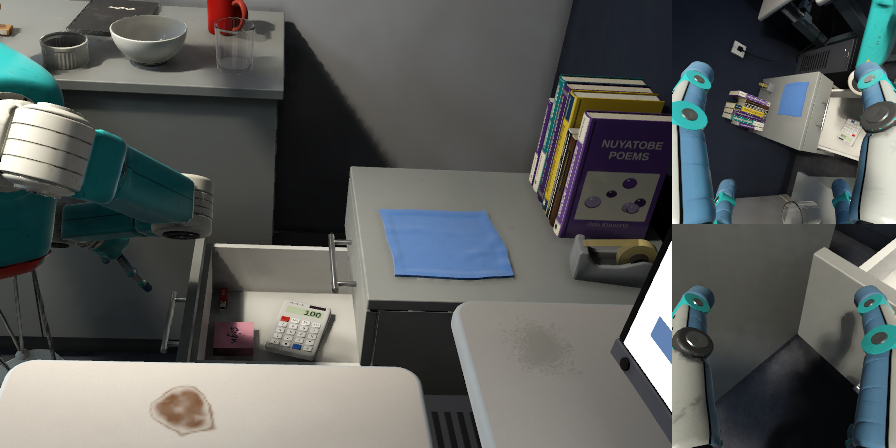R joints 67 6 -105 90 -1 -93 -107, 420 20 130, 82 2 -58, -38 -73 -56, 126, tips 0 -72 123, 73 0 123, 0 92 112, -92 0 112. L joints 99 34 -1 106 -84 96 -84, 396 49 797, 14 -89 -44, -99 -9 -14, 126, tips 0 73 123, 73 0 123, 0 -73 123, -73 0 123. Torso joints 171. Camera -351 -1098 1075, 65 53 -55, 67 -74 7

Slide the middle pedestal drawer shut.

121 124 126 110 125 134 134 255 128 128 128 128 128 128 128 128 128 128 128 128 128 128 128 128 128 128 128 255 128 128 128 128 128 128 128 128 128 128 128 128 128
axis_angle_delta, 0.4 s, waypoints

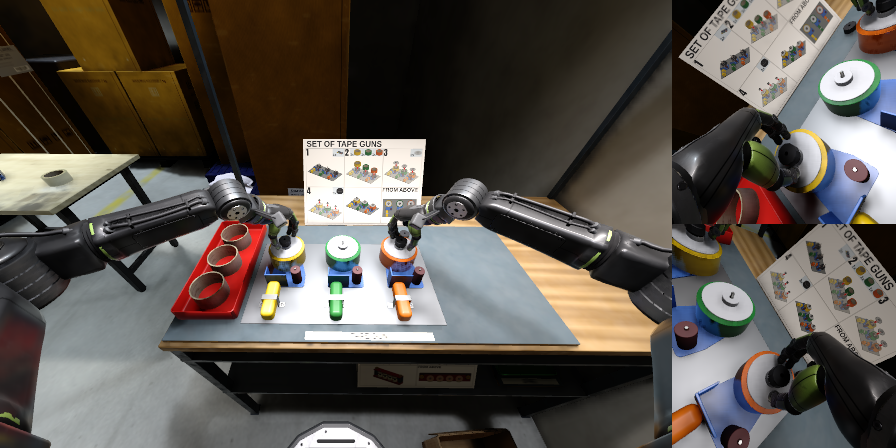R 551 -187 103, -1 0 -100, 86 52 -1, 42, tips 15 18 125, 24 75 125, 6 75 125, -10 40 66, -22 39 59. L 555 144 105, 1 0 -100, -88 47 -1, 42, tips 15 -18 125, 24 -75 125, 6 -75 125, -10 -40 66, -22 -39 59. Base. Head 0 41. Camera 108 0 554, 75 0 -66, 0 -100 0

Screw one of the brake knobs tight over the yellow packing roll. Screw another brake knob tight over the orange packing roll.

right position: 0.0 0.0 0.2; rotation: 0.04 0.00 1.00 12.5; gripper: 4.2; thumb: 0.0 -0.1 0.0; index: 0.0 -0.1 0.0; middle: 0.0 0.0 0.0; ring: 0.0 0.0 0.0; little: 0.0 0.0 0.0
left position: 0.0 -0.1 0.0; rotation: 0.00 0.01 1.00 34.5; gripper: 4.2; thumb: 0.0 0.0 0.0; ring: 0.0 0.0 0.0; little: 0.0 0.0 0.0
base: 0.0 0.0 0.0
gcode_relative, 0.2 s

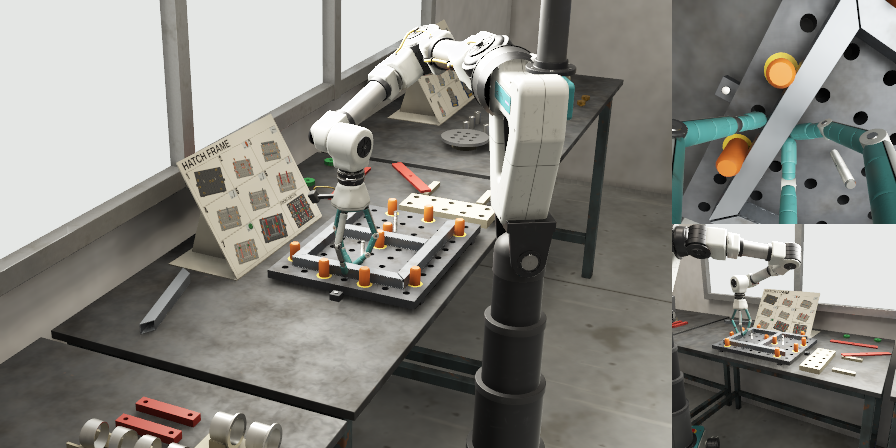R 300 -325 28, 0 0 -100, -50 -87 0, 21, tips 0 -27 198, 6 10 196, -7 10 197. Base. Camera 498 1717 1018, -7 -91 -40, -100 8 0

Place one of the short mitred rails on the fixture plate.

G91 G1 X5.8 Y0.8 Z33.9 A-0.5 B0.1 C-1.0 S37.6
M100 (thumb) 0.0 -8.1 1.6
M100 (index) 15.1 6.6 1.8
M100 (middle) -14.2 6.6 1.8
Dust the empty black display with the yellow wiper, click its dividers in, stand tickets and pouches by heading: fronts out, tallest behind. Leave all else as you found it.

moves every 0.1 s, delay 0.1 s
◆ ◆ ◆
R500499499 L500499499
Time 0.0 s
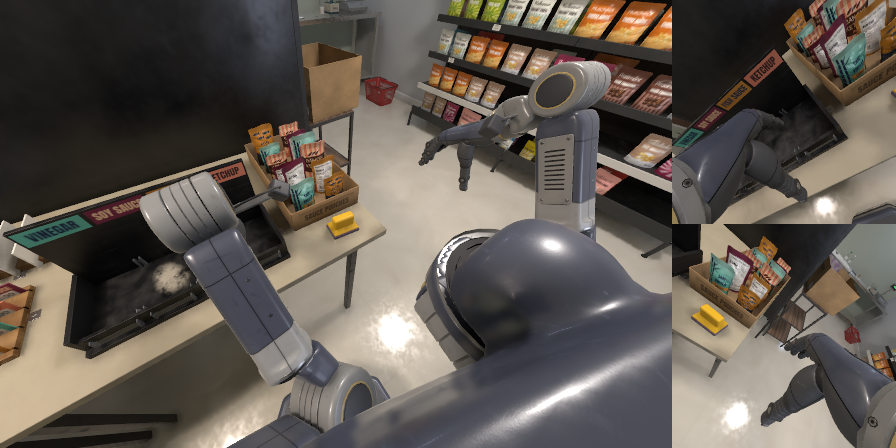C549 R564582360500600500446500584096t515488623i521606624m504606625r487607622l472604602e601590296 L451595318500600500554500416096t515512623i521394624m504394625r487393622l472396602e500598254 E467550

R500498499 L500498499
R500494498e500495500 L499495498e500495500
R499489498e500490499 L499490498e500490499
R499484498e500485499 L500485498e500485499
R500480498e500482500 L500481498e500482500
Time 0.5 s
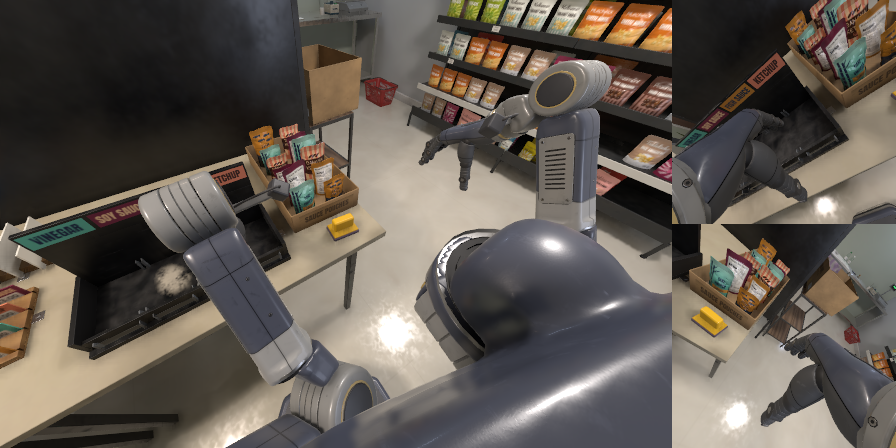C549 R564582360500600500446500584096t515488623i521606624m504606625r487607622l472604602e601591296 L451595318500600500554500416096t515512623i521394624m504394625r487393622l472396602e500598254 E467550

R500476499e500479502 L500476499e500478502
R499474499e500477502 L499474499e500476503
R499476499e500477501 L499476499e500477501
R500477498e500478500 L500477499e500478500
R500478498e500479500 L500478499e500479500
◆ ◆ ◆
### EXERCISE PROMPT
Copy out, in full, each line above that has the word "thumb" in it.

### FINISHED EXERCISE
right position: 0.0 0.0 0.2; rotation: 0.04 0.00 1.00 12.5; gripper: 4.2; thumb: 0.0 -0.1 0.0; index: 0.0 -0.1 0.0; middle: 0.0 0.0 0.0; ring: 0.0 0.0 0.0; little: 0.0 0.0 0.0
left position: 0.0 -0.1 0.0; rotation: 0.00 0.01 1.00 34.5; gripper: 4.2; thumb: 0.0 0.0 0.0; ring: 0.0 0.0 0.0; little: 0.0 0.0 0.0
M100 (thumb) 0.0 -8.1 1.6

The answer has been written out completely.